After a tough 2022, global equity markets have made a solid start to this year. Along with signs of easing inflationary pressure, the better-than-expected fourth-quarter gross domestic product of the United States drove the equity markets higher. However, monetary-tightening initiatives by central banks worldwide and ongoing geopolitical tensions are still a concern.
Meanwhile, the following three defensive stocks could help you ride out the uncertain market conditions.
Telus
Telecommunication companies are among the safest due to their recurring revenue streams, rising demand due to digitization, and a higher entry barrier for new entrants. So, I have selected Telus (TSX:T) as my first pick. Supported by its capital investments, bundled product offerings, and solid execution, the company added around one million customers in 2022. Meanwhile, the company plans to invest approximately $2.6 billion this year to expand its PureFibre network, accelerate copper-to-fibre migration, and increase its 5G coverage.
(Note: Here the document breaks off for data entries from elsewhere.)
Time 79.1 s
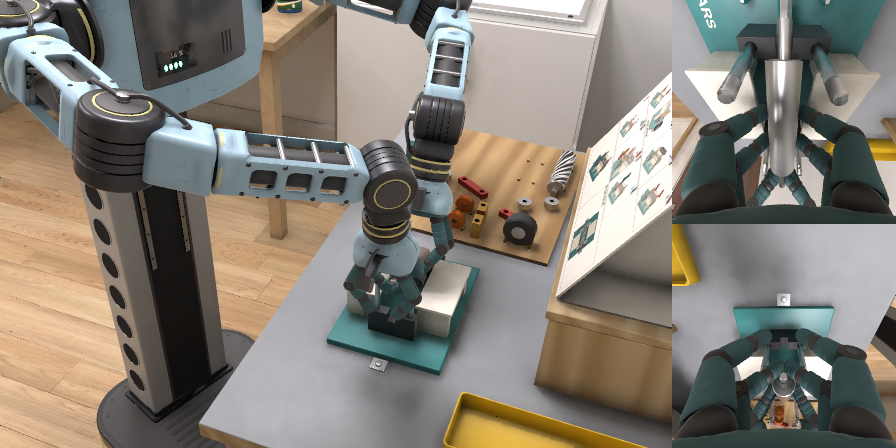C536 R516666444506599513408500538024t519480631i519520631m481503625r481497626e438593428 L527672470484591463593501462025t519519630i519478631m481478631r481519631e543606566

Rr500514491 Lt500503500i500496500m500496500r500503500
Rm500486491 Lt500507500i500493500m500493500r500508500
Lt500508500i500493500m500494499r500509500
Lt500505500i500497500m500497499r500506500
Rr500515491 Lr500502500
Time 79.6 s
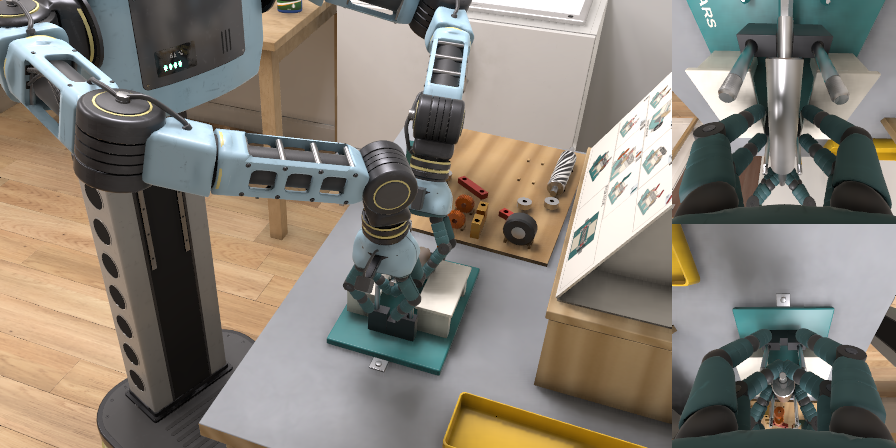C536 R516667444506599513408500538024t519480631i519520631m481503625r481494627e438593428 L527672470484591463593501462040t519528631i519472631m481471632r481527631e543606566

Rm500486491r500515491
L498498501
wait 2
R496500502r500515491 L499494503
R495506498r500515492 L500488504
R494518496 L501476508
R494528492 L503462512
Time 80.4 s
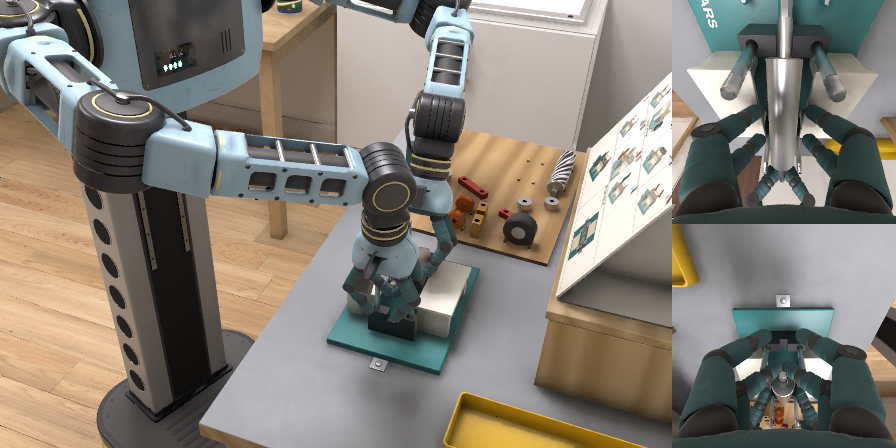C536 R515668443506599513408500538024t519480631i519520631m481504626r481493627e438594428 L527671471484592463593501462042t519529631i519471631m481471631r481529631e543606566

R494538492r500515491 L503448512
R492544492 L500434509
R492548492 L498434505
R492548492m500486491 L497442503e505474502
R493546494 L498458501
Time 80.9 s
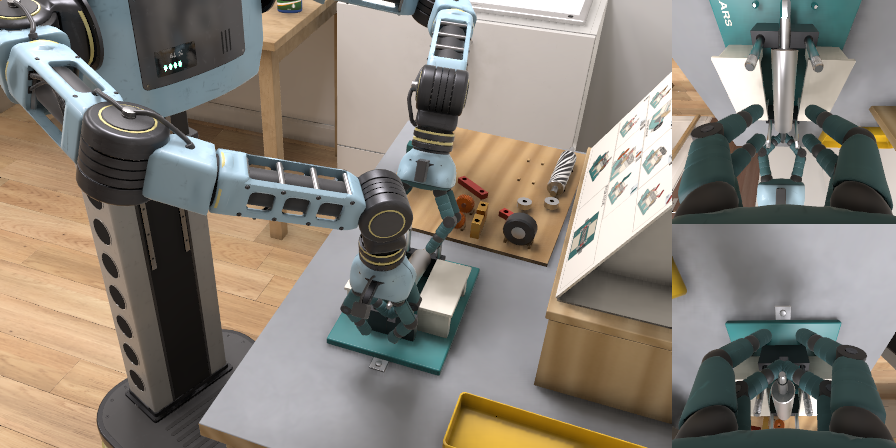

The acquisition of LifeWorks in September has strengthened its position in the growing telehealthcare sector. Its other tech-related segment, TELUS Agriculture and Consumer Goods, is growing in double digits amid acquisitions and organic growth. So, the company’s growth prospects look healthy. Meanwhile, Telus’s management has provided optimistic guidance for this year, with its operating revenue projected to grow 11-14%. The management expects its adjusted EBITDA (earnings before interest, taxes, depreciation, and amortization) to grow by 9.5-11% while generating free cash flows of $2 billion.
Telus has also raised its dividends for the last 13 consecutive years and planned to maintain its current dividend-growth program until 2025. Considering all these factors, I believe Telus would be an excellent buy in this uncertain environment.
Fortis
Fortis (TSX:FTS) is another excellent defensive stock to have in your portfolio. Supported by its regulated, low-risk utility asset base, the company meets the electric and natural gas needs of 3.4 million customers. Meanwhile, the company has delivered an average annual total shareholders return of 11.3% for the last 20 years, outperforming the broader equity market. It has also raised its dividend for 49 consecutive years, while its forward yield stands at 4.05%.
Despite the concerns over rising interest rates and inflation, I believe Fortis is an excellent defensive bet, as it has managed to maintain its operating cost growth rate below inflation for the last five years. The company has planned to grow its rate base at a CAGR (compound annual growth rate) of 6.2% through 2027 with a capital investment of $22.3 billion. The rate base growth could boost its financials in the coming years. Amid its solid underlying business and growth initiatives, the company’s management hopes to raise its dividend by 4-6% annually over the next five years.
Waste Connections
My final pick is Waste Connections (TSX:WCN). Despite the challenging environment, the waste management company grew its 2022 revenue and adjusted EPS (earnings per share) by 17.2% and 18.3%, respectively. Supported by its strong financials, the company delivered 4.8% returns last year, outperforming the broader equity markets. It was the 18th consecutive year of positive shareholder returns.
Meanwhile, given its continued expansion in North America, I expect the uptrend to continue. The company’s management expects its revenue and adjusted EBITDA to grow by 11.6% and 12.6%, respectively. The company also hopes to generate US$1.225 billion of adjusted free cash flows. So, I expect the company, which has also raised its dividends for the last 12 years in double digits to maintain its dividend growth.